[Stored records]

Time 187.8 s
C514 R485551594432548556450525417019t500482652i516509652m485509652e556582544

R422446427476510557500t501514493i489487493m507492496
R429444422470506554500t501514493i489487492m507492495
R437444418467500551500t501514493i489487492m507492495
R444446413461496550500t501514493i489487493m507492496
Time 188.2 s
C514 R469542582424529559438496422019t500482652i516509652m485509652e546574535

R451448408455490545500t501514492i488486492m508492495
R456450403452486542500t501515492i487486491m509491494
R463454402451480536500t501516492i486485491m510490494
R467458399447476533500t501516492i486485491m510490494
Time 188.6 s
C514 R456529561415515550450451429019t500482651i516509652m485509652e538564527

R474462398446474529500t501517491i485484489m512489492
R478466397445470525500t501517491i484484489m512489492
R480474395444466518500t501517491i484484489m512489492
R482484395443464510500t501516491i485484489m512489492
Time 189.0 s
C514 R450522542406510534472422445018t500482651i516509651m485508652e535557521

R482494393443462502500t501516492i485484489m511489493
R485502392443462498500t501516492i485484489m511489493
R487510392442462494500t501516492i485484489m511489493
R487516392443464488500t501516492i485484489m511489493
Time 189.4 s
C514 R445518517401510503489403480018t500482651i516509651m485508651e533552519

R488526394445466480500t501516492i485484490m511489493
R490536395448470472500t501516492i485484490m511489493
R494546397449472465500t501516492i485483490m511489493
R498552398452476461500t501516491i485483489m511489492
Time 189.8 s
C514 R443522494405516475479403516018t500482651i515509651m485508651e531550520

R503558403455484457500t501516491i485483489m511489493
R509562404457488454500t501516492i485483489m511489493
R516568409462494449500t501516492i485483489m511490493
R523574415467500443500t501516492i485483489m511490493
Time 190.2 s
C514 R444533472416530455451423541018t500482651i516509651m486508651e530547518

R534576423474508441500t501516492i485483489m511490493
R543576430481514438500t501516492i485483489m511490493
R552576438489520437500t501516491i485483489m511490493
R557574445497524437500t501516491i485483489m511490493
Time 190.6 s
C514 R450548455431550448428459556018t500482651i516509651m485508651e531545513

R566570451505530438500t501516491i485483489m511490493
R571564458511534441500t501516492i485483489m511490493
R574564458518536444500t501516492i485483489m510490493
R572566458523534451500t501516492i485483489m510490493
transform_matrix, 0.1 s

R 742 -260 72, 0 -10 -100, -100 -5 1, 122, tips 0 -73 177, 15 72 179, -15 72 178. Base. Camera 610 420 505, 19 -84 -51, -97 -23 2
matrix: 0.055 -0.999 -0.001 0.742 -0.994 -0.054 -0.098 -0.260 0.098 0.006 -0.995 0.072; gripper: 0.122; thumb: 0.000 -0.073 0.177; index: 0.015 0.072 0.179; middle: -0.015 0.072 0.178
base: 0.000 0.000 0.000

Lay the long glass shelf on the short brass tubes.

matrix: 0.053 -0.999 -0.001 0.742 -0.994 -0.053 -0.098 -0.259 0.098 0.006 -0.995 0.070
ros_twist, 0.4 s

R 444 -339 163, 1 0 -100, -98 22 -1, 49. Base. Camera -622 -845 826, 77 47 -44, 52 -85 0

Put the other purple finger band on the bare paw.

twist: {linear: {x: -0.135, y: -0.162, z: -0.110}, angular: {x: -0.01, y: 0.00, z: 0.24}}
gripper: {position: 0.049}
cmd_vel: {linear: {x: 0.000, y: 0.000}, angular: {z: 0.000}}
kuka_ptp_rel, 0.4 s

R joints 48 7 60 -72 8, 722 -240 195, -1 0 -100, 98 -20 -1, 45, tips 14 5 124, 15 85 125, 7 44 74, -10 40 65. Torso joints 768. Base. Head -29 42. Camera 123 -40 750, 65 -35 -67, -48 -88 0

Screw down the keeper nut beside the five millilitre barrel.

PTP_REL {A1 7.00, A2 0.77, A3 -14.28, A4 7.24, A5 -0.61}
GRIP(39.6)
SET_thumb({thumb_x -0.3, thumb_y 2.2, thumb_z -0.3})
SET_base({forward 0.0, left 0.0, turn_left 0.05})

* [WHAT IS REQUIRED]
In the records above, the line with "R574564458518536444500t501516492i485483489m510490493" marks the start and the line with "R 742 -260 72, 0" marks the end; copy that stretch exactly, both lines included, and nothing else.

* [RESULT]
R574564458518536444500t501516492i485483489m510490493
R572566458523534451500t501516492i485483489m510490493
transform_matrix, 0.1 s

R 742 -260 72, 0 -10 -100, -100 -5 1, 122, tips 0 -73 177, 15 72 179, -15 72 178. Base. Camera 610 420 505, 19 -84 -51, -97 -23 2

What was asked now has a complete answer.